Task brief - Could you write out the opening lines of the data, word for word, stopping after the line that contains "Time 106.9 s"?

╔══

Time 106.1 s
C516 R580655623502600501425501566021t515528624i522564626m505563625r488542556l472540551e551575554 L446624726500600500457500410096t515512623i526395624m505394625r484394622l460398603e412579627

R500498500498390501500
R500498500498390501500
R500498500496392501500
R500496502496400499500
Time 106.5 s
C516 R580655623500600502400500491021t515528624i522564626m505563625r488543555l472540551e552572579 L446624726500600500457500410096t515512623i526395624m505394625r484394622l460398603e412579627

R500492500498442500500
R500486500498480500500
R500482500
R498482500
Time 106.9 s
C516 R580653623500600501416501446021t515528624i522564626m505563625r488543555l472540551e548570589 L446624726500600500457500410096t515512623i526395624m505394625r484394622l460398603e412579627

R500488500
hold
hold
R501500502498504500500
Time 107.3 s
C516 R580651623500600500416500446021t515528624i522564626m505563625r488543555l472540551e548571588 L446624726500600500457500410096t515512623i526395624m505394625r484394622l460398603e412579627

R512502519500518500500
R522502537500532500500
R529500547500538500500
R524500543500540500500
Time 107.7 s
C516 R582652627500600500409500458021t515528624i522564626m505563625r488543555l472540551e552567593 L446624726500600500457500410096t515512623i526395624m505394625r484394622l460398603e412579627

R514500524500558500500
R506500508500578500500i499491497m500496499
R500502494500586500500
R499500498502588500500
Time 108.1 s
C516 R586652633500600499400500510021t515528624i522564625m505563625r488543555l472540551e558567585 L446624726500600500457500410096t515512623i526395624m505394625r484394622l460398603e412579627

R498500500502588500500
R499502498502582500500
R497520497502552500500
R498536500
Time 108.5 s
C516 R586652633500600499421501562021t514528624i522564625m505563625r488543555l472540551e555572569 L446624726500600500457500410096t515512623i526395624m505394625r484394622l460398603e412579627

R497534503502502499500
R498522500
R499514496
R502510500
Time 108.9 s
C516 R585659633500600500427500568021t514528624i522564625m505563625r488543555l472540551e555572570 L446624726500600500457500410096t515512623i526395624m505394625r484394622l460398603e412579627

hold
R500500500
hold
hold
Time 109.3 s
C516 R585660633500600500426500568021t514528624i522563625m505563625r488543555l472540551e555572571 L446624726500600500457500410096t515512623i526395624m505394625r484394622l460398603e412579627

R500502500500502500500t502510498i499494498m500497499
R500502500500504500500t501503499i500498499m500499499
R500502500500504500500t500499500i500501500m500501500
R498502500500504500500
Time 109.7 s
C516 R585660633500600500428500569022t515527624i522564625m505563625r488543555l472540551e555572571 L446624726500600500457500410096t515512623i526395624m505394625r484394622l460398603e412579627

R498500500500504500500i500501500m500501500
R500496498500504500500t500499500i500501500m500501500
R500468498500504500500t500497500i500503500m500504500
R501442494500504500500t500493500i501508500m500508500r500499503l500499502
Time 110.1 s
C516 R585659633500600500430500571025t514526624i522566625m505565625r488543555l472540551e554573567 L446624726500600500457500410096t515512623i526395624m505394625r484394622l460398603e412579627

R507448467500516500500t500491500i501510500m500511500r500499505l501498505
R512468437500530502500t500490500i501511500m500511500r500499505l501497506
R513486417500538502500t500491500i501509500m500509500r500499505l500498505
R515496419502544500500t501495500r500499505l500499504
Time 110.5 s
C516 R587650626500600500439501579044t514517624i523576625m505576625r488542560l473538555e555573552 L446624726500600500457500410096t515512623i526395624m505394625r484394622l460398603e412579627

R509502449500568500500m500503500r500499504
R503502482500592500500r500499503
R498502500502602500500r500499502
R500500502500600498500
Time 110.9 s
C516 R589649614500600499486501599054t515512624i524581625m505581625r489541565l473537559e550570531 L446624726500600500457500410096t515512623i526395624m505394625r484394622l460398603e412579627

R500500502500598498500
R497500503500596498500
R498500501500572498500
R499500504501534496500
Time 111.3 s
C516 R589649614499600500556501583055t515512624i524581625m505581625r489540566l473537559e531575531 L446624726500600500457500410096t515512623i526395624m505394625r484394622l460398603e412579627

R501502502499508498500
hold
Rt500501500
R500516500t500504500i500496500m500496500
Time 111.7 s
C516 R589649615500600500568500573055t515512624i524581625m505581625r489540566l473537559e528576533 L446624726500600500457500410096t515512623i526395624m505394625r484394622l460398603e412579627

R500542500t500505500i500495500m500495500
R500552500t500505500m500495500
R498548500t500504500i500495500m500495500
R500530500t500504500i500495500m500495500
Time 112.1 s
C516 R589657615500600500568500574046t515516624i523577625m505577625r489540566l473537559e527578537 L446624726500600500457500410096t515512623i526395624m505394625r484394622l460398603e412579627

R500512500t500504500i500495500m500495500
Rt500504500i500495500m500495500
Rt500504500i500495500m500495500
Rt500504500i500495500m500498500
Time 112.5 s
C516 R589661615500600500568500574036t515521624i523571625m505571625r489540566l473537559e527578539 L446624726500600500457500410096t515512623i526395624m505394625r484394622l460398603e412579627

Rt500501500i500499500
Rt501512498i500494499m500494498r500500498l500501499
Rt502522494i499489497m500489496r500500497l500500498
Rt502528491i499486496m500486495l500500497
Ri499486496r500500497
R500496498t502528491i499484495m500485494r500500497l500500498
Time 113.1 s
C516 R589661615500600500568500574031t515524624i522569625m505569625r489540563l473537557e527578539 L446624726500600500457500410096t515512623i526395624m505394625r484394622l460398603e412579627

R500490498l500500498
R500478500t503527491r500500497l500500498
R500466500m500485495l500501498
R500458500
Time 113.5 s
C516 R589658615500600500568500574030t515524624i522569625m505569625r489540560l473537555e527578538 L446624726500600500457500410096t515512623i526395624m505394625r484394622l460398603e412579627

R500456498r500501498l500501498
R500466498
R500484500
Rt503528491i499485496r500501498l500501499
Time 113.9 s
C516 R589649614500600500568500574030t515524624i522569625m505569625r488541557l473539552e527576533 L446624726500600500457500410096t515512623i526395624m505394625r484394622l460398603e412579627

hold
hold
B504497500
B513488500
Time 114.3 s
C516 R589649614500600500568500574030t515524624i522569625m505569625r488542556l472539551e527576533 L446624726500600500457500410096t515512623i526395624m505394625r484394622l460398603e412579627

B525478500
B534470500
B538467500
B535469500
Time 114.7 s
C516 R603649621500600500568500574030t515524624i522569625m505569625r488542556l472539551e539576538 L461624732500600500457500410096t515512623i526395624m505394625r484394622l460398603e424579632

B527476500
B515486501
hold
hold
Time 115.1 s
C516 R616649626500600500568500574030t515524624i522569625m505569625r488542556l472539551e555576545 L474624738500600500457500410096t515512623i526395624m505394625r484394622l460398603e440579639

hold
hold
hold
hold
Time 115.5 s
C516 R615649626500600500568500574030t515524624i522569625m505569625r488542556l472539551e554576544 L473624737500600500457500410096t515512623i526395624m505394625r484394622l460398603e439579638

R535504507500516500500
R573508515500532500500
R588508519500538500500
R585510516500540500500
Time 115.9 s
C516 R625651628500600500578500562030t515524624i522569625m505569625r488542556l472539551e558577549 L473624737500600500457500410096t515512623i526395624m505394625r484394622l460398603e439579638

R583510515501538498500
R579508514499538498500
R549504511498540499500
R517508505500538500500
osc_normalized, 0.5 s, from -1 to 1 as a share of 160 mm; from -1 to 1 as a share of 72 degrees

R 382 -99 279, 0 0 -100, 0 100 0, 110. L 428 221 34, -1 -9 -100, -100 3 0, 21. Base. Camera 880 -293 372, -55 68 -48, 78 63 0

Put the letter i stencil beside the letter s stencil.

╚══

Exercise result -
Time 106.1 s
C516 R580655623502600501425501566021t515528624i522564626m505563625r488542556l472540551e551575554 L446624726500600500457500410096t515512623i526395624m505394625r484394622l460398603e412579627

R500498500498390501500
R500498500498390501500
R500498500496392501500
R500496502496400499500
Time 106.5 s
C516 R580655623500600502400500491021t515528624i522564626m505563625r488543555l472540551e552572579 L446624726500600500457500410096t515512623i526395624m505394625r484394622l460398603e412579627

R500492500498442500500
R500486500498480500500
R500482500
R498482500
Time 106.9 s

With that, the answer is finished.